Multiple studies have indicated a correlation between abnormal B cell function and the onset of AD, even proposing it as a therapeutic approach for treating AD.43, 52 A study using a mouse model of AD demonstrated that administering anti-IgD therapy shortly after allergen exposure significantly reduced skin inflammation, suggesting a certain correlation between IgD on B cells and the pathogenesis of AD.53 A study on four-color flow cytometry reveals significant alterations in the quantity of iNKT cells and the cytokines they produce in patients with AD.54
Our dual-sample MR study constitutes a statistically robust analysis with substantial sample size, leveraging existing large-scale GWAS cohorts encompassing over 481,299 individuals diagnosed with Alzheimer's disease (AD) alongside European populations exhibiting immunological characteristics. To ascertain causal relationships between genetic variants associated with environmental factors and outcomes, MR serves as an epidemiological research tool. Given that exogenous confounders do not influence genetic variation, measurement errors in genetic variants and their effects can be disregarded, rendering the study findings overall credible. However, our study is not without limitations. First, the applicability of this finding remains somewhat restricted as the GWAS data utilized in this study are limited to European populations. Second, to obtain more precise analytical results, we were unable to conduct additional population sub-stratification analysis on current AD cohorts due to the lack of individual patient information within the GWAS data. Last, our study employed bidirectional MR analysis. While this approach greatly aids in addressing issues of causality, the interpretation of MR results must also consider biological mechanisms; relying solely on statistical effect estimates is insufficient.55 If stronger biological evidence could be incorporated to support it, the substantive causal relationship between immune cells and AD would be more thoroughly investigated, as current investigations into immunological characteristics of AD patients are not yet sufficiently comprehensive.

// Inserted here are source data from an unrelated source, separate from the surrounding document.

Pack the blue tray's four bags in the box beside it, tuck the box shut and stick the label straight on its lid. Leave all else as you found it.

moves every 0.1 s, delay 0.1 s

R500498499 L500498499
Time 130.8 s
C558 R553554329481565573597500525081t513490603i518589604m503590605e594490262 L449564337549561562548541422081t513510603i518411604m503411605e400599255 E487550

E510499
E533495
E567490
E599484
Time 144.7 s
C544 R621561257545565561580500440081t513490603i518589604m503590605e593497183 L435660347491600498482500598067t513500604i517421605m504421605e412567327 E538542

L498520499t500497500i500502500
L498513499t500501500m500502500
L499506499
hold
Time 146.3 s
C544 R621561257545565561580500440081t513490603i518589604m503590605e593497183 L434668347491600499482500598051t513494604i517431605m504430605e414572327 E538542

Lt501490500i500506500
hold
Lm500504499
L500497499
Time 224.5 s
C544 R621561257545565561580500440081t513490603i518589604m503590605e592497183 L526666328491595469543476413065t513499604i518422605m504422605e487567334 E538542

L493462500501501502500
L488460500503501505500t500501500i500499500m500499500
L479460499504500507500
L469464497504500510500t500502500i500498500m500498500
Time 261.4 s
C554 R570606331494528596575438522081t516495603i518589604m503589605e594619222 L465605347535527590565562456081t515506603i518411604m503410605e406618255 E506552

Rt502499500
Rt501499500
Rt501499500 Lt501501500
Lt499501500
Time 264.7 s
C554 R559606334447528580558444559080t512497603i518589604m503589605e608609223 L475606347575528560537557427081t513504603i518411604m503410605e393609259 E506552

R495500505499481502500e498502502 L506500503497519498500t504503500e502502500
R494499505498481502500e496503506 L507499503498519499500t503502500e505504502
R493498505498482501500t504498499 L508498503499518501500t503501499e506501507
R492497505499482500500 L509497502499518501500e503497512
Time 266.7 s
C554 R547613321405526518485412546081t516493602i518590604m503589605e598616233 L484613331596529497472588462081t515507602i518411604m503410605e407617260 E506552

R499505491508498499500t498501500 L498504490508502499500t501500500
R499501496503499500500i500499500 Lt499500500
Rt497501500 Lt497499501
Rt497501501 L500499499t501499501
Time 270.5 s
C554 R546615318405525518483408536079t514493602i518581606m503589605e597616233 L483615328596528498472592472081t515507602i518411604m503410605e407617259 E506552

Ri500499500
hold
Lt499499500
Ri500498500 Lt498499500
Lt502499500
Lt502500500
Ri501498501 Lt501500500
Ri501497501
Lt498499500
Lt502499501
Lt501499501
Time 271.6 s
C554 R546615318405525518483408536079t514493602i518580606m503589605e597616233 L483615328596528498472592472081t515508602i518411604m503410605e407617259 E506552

Nonetheless, our work provides genetic insights into AD etiology and potential immunological therapeutic targets, guiding future translational research toward developing more effective treatments and improving patient outcomes.
5 CONCLUSION
In conclusion, we have further elucidated the interaction patterns between AD and the immune system and investigated causal relationships between several immune phenotypes and AD utilizing bidirectional MR analysis. Bidirectional MR analysis was employed in our study to mitigate reverse causality, thus enhancing the accuracy of causal inference and reducing the influence of additional confounding factors. Apart from providing valuable insights for AD treatment, this also offers compelling genetic data for the study of AD's pathological physiology and biological functionalities.
ACKNOWLEDGMENTS
The study received no funding.
CONFLICT OF INTEREST STATEMENT
There is no conflict of interest in the study.
Open Research
DATA AVAILABILITY STATEMENT
The data that support the findings of this study are available on request from the corresponding author. The data are not publicly available due to privacy or ethical restrictions.